Member states were briefed on the discussions on Monday after Sefcovic held a call with his US counterparts, Commerce Secretary Howard Lutnick and US Trade Representative Jamieson Greer, according to the people.
The industries that Sefcovic will focus on either have already been hit with US tariffs, or have been earmarked for future levies. The EU has proposed deepening cooperation with the US in those sectors as part of a previous proposal shared with the US last week, Bloomberg reported.
The EU offer last week — which also proposed mutually lowering tariffs on many goods and working together on global challenges as well as mutual investments and strategic purchases — was rejected by the US and triggered Trump’s threat of higher tariffs.
Any US unilateral demands that would impair the bloc’s autonomy in regulatory and tax matters are likely to remain red lines, the people said.

Talks so far have been beset with multiple problems, with no clear path to finding a middle ground. The Europeans have complained that it’s not clear what the US wants or even who speaks for the American president, and the US has said the EU unfairly targets US companies with lawsuits and regulations.
In parallel to ongoing talks with the Trump administration, the EU will continue to prepare countermeasures should negotiations fail to yield a satisfactory outcome, the people said.
The EU has approved tariffs on €21 billion (US$23.8 billion or RM100.8 billion) of US goods in response to Trump’s metals levies that can be quickly implemented. They target politically sensitive American states and include products such as soybeans from Louisiana, home to House Speaker Mike Johnson, as well as agricultural products, poultry and motorcycles.
The bloc is also preparing an additional list of tariffs on €95 billion of American products.
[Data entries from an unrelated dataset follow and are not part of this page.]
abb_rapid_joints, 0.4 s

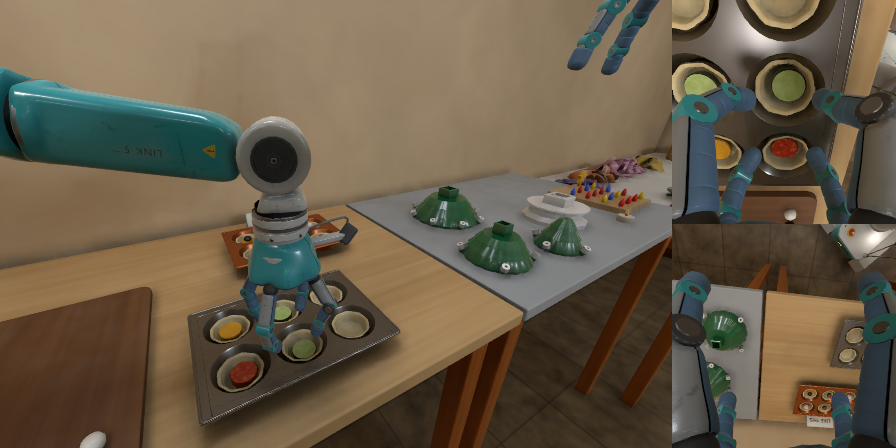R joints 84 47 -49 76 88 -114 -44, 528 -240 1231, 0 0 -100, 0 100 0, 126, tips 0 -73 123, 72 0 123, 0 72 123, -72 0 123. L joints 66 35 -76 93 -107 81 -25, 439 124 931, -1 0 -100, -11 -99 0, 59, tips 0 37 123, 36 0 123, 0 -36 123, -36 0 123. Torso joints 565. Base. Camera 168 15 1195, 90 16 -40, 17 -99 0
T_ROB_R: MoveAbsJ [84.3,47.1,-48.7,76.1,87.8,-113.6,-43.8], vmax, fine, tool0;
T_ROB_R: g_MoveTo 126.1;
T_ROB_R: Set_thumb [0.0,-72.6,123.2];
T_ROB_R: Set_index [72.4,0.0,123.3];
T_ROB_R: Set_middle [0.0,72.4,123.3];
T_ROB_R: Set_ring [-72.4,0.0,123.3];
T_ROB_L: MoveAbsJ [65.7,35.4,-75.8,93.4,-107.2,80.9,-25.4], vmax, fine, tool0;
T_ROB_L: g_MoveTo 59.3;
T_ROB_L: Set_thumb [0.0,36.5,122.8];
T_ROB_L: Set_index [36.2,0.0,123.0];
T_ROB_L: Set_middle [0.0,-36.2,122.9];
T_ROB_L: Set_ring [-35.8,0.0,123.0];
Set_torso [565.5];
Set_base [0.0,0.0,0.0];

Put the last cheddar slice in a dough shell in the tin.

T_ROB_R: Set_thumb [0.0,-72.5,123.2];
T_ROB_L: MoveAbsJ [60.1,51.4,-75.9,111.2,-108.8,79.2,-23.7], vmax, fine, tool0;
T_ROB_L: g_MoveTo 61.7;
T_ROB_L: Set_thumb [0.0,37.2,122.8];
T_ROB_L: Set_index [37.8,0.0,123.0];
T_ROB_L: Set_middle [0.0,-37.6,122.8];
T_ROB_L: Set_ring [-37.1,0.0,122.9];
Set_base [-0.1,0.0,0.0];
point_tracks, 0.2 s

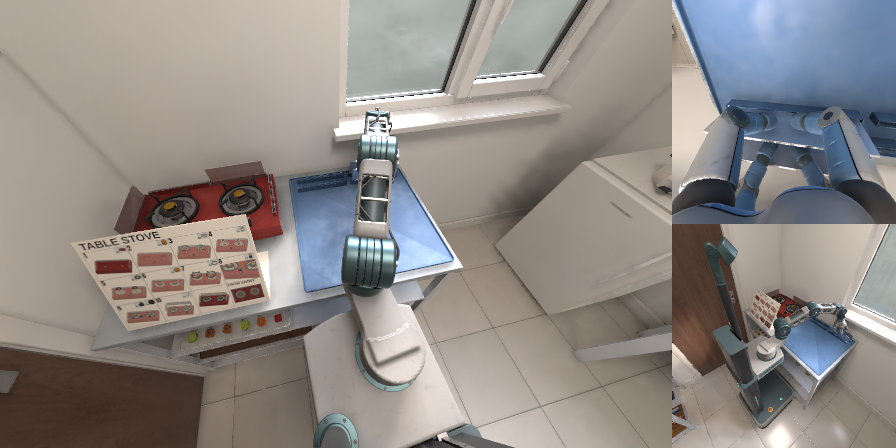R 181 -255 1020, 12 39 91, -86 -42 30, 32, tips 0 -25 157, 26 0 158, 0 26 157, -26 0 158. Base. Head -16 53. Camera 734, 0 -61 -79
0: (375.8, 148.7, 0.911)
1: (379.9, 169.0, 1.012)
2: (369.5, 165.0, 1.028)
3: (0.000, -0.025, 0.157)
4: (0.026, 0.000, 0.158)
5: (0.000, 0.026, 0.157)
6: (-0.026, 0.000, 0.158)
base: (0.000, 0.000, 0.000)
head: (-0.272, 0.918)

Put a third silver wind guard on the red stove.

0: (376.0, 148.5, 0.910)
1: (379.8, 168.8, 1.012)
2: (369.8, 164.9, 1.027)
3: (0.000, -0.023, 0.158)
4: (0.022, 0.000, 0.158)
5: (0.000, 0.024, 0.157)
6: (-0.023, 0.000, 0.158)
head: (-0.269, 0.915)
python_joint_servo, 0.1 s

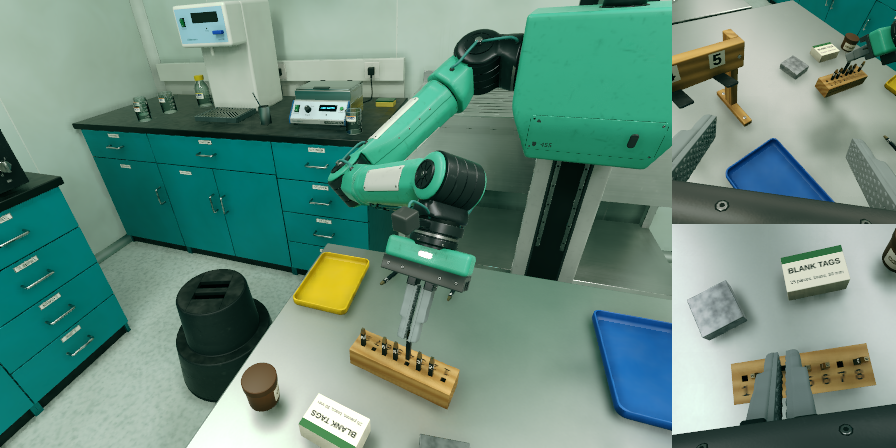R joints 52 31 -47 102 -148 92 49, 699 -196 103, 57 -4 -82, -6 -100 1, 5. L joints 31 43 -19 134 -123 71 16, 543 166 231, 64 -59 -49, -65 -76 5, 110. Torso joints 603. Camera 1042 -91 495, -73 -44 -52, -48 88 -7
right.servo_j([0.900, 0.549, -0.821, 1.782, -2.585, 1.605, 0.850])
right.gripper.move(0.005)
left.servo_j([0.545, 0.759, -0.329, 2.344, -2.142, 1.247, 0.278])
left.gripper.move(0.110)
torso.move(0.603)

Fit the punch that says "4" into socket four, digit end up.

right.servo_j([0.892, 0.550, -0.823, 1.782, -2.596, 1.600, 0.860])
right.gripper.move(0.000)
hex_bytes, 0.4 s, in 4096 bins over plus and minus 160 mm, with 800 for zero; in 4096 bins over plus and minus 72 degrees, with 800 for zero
Those measures, which are in response to Trump’s “reciprocal” levies and automotive duties would target industrial goods including Boeing Co aircraft, US-made cars and bourbon.
The EU has been urged by some member states to additionally prepare countermeasures to any further action the US president has threatened, including on semiconductors and the pharmaceutical sector.
Many EU officials and member states continue to believe that several of Trump’s tariffs will stay in place and the chances of a good deal remain slim, the people added.
“We want a quick solution now,” German Finance Minister Lars Klingbeil told reporters in Berlin Monday. He added that he was “cautiously optimistic” that an agreement could be found, without elaborating. Klingbeil said the EU must respond to tariff threats from the US in a united, coordinated and consistent manner.